Рудольф прислушался, отмахнулся:
-- О великом и славном... победном пути... Вперед и выше... Нам в
мире нет преград ни в море, ни на суше... броня крепка и кони наши
быстры... Шелуха!
Таргитай прошептал:
-- Я так не смогу.
Мрак похлопал по спине:
-- Не горбись. Пой громче! Если увидят, что не певец, сдерут шкуру и
повесят на крюк за ребро...Не шкуру -- тебя.
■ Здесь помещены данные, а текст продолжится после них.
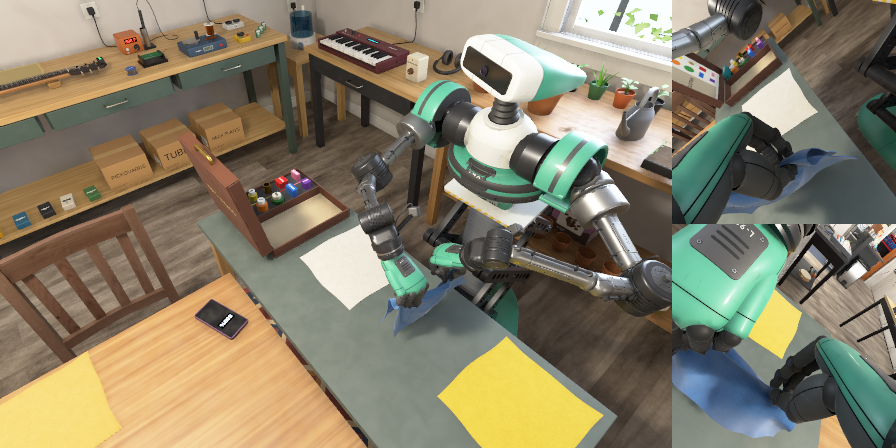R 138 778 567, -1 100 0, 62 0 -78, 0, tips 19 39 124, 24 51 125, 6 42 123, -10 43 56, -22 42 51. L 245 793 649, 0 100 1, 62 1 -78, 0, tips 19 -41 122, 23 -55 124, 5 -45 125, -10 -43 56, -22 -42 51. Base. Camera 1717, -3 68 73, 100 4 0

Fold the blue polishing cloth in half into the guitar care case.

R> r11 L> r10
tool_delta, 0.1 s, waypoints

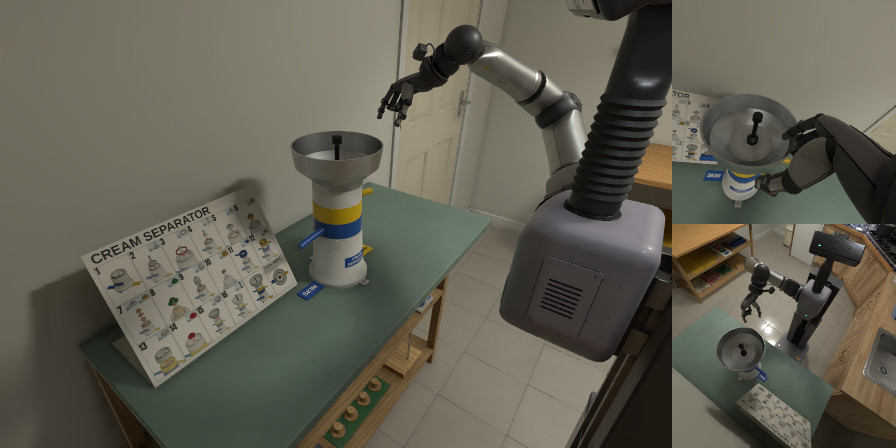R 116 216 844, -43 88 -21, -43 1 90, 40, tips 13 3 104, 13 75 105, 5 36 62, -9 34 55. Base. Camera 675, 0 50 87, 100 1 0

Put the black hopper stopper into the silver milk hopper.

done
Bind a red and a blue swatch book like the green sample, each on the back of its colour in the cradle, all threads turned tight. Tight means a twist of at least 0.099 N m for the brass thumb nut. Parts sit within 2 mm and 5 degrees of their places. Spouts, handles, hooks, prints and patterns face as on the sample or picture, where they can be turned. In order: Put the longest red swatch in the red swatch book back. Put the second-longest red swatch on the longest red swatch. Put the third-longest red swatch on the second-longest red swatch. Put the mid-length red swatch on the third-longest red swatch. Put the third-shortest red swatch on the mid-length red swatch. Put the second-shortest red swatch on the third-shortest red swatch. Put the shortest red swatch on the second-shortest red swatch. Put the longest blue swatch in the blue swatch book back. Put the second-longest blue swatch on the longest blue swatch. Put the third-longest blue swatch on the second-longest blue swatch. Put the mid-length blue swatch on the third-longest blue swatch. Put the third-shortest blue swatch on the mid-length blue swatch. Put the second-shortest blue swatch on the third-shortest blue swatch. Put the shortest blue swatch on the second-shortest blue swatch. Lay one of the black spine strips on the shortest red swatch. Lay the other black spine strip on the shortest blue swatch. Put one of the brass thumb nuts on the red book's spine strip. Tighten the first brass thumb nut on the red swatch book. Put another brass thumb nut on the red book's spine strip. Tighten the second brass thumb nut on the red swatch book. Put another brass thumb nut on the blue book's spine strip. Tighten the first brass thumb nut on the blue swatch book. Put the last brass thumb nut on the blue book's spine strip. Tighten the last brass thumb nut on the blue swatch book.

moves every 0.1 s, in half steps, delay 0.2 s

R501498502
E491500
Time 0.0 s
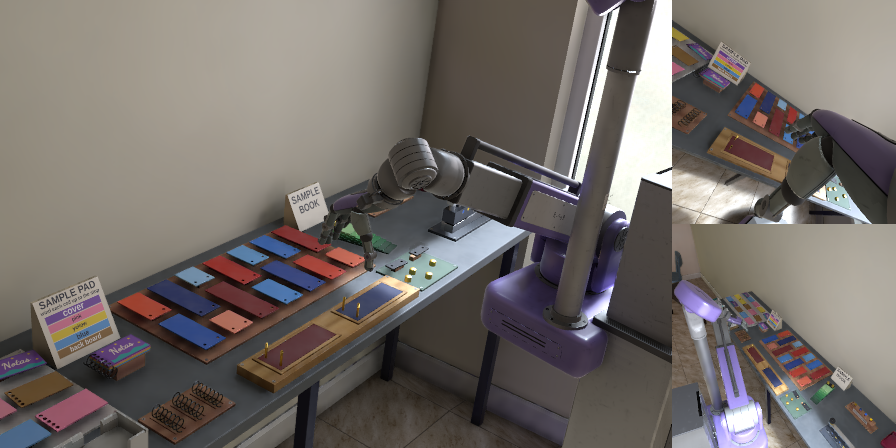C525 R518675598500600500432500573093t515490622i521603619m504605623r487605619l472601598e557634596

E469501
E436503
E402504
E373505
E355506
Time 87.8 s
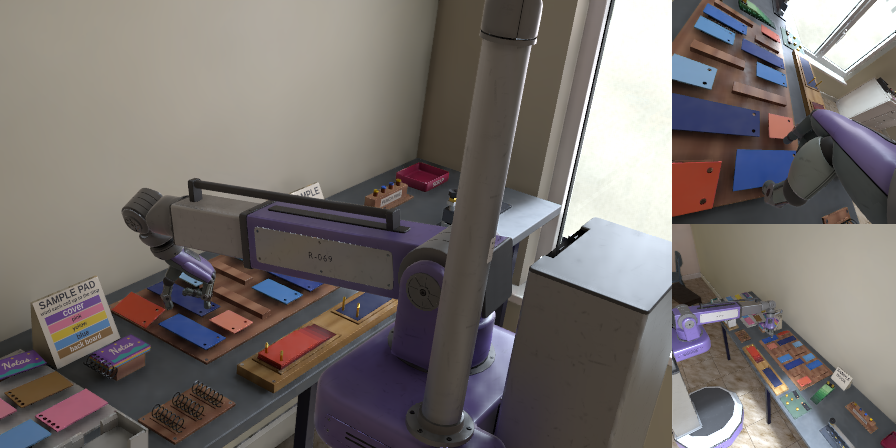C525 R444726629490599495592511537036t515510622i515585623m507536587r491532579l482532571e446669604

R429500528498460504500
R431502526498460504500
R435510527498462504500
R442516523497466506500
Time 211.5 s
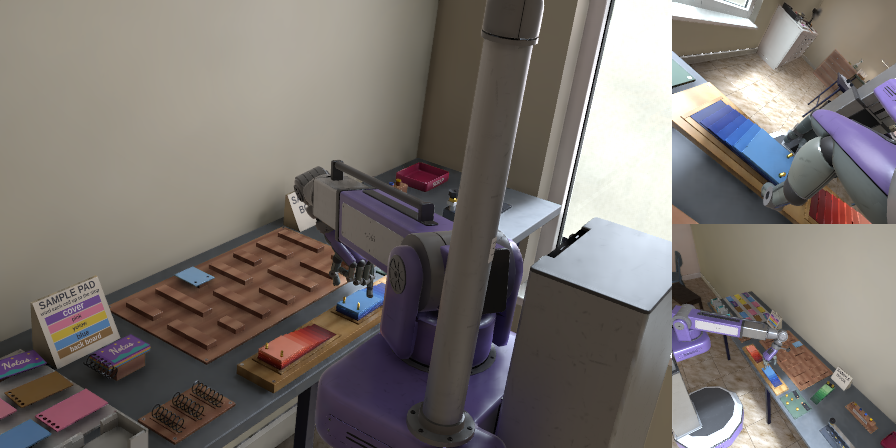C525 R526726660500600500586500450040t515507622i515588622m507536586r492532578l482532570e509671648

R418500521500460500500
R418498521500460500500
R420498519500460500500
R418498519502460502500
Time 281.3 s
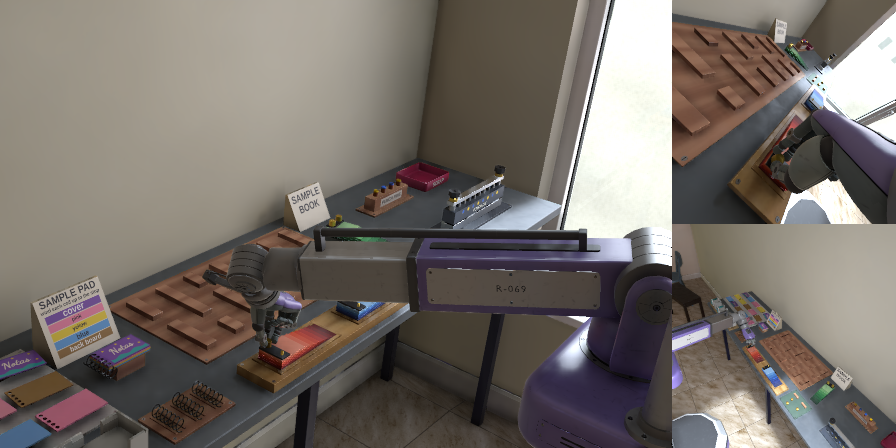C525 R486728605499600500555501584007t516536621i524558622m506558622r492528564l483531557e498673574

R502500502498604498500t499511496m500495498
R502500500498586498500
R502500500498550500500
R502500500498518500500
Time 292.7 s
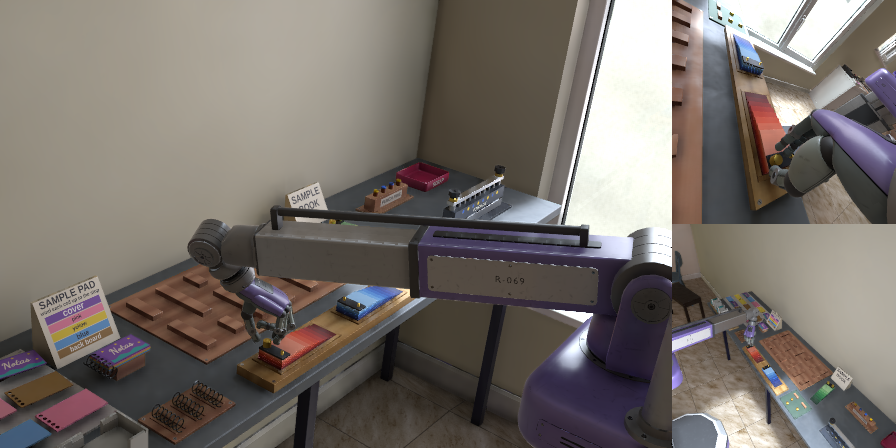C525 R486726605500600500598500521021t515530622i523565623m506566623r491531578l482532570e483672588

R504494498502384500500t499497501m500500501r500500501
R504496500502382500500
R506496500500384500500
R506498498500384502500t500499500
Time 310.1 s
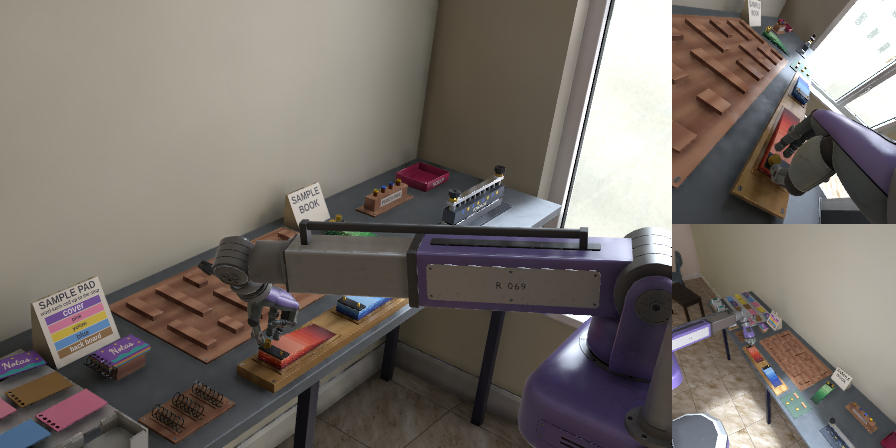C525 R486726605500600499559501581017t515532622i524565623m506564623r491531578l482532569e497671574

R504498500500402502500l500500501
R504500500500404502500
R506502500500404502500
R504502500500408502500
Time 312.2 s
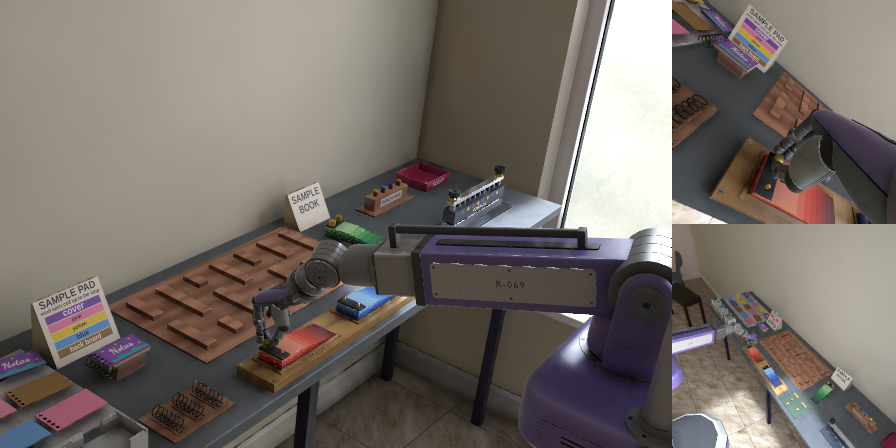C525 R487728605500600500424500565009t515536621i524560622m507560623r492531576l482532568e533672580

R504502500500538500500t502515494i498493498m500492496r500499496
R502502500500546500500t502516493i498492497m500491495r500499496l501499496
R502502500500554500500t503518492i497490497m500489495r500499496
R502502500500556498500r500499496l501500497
А шкуру на барабан натянут.
Чтоб, значит, с музыкой не расставался.
-- Откуда ты знаешь?
-- Олег в старых книгах читал. А певцу-неудачнику просто срубят
голову. Без шуточек.
Таргитай, который млел от занозы в пальце, побледнел и прислонился к
стене. После долгого ожидания донесся рев, лязг железа. Двери
распахнулись, вместе с запахами огня и железа ввалились бодричи.
На их плечах топорщились расшитые халаты, с тощих шей свисали золотые
цепи. Певцы растерянно оглядывались, еще не веря удаче. Их тормошили,
жадно расспрашивали. Толстяк пропустил в дверь темнокожих полуобнаженных
людей, среди них была девушка в набедренной повязке. Грудь у нее была
высокая, не по росту крупная, с острыми алыми сосками.
Затем из большого зала снова донесся шум, вопли. Темнокожие вернулись
в халатах и с золотыми цепями, но девушки с ними не было. Толстяк отправил
к пирующим круглолицего парня с огненно-рыжей шевелюрой, велел
изготовиться танцорам.
Когда в зале прогремел раздраженный рев, Таргитай понял, что рыжий не
угодил. Толстяк отправил танцоров, не дожидаясь возвращения певца. Тот так
и не вернулся.
В главный зал уходили по одному, по двое, группами. Возвращались в
нарядных халатах либо не возвращались вовсе. Каган не знал середины.
-- Простой мужик,-- заметил Мрак с непонятной интонацией.-- Либо --
либо. Совсем как я.
День клонился к вечеру. Таргитай издергался, потерял голос и сипел,
как осенний ветер в забитой сажей трубе. Мрак хмурился, но вдруг толстяк
неожиданно объявил:
-- На сегодня восхваление кагана -- вождя всех народов окончено!
Оставшимся быть завтра с утра.
Таргитай выдохнул с таким облегчением, что едва не сдул Олега. Мрак
спрыгнул, он был темным, как гроза.
-- Завтра будут злее. Наслушались, приелись... На похмелье головы
затрещат, озвереют вовсе...
Глава 11
На другой день из десяти певцов вернулись только двое. Толстяк уже не
вызывал: добровольцев не было -- указывал сам. За стеной стоял сплошной
пьяный рев, звенело железо. Мрак и Рудольф не слезали со столов, лица
обоих были угрюмыми. Рудольф шевелил губами, загибал пальцы.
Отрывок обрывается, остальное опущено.